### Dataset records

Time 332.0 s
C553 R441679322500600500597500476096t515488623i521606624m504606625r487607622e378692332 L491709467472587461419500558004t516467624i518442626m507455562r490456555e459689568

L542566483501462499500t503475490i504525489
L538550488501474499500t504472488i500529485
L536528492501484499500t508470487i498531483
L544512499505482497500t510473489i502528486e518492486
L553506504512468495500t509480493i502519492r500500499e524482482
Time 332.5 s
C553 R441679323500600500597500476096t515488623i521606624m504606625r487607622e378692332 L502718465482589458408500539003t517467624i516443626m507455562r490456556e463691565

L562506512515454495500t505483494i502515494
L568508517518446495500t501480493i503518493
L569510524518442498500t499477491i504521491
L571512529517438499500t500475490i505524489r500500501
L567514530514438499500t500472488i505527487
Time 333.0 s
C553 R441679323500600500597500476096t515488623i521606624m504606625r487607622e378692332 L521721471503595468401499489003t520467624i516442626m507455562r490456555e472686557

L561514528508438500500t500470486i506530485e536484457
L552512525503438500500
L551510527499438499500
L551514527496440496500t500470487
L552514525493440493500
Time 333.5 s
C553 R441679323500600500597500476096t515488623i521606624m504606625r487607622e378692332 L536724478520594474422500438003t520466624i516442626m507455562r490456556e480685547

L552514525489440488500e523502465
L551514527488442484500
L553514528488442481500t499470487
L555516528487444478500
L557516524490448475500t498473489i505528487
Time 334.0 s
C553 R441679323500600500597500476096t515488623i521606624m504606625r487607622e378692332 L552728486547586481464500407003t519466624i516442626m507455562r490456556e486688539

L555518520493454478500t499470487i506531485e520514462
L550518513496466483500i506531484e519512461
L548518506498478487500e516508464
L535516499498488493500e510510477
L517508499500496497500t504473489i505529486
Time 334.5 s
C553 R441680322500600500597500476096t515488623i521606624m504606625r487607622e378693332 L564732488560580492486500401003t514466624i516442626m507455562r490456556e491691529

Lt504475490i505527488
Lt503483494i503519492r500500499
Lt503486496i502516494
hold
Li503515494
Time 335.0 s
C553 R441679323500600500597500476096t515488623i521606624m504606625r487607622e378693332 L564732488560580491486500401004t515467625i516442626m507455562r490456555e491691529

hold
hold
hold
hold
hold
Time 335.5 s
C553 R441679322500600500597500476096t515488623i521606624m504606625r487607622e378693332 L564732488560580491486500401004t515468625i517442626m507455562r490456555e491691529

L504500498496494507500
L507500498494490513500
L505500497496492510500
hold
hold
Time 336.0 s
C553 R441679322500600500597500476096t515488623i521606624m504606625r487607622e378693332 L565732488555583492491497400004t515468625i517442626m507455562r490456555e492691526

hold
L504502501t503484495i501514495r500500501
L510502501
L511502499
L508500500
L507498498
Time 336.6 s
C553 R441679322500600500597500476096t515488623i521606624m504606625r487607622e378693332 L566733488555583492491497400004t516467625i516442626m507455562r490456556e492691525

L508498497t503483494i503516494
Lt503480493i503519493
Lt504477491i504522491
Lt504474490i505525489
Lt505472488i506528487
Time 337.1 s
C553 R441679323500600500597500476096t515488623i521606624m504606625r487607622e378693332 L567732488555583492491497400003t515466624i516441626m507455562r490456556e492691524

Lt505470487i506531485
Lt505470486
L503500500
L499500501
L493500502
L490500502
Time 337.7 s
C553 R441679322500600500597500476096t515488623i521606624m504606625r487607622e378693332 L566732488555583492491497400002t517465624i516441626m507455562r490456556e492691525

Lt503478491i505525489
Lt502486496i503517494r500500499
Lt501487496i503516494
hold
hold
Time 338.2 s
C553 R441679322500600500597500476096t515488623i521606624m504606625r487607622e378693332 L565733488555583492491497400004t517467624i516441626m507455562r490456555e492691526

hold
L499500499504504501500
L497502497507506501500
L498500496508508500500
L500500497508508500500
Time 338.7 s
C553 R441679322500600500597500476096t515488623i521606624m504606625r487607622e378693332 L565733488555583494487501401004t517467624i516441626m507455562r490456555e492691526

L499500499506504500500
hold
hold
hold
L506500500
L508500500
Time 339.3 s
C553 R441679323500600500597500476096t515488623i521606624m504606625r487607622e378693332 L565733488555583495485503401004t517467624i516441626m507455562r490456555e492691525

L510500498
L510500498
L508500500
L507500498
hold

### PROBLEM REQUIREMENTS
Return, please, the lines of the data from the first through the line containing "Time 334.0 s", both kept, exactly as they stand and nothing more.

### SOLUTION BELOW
Time 332.0 s
C553 R441679322500600500597500476096t515488623i521606624m504606625r487607622e378692332 L491709467472587461419500558004t516467624i518442626m507455562r490456555e459689568

L542566483501462499500t503475490i504525489
L538550488501474499500t504472488i500529485
L536528492501484499500t508470487i498531483
L544512499505482497500t510473489i502528486e518492486
L553506504512468495500t509480493i502519492r500500499e524482482
Time 332.5 s
C553 R441679323500600500597500476096t515488623i521606624m504606625r487607622e378692332 L502718465482589458408500539003t517467624i516443626m507455562r490456556e463691565

L562506512515454495500t505483494i502515494
L568508517518446495500t501480493i503518493
L569510524518442498500t499477491i504521491
L571512529517438499500t500475490i505524489r500500501
L567514530514438499500t500472488i505527487
Time 333.0 s
C553 R441679323500600500597500476096t515488623i521606624m504606625r487607622e378692332 L521721471503595468401499489003t520467624i516442626m507455562r490456555e472686557

L561514528508438500500t500470486i506530485e536484457
L552512525503438500500
L551510527499438499500
L551514527496440496500t500470487
L552514525493440493500
Time 333.5 s
C553 R441679323500600500597500476096t515488623i521606624m504606625r487607622e378692332 L536724478520594474422500438003t520466624i516442626m507455562r490456556e480685547

L552514525489440488500e523502465
L551514527488442484500
L553514528488442481500t499470487
L555516528487444478500
L557516524490448475500t498473489i505528487
Time 334.0 s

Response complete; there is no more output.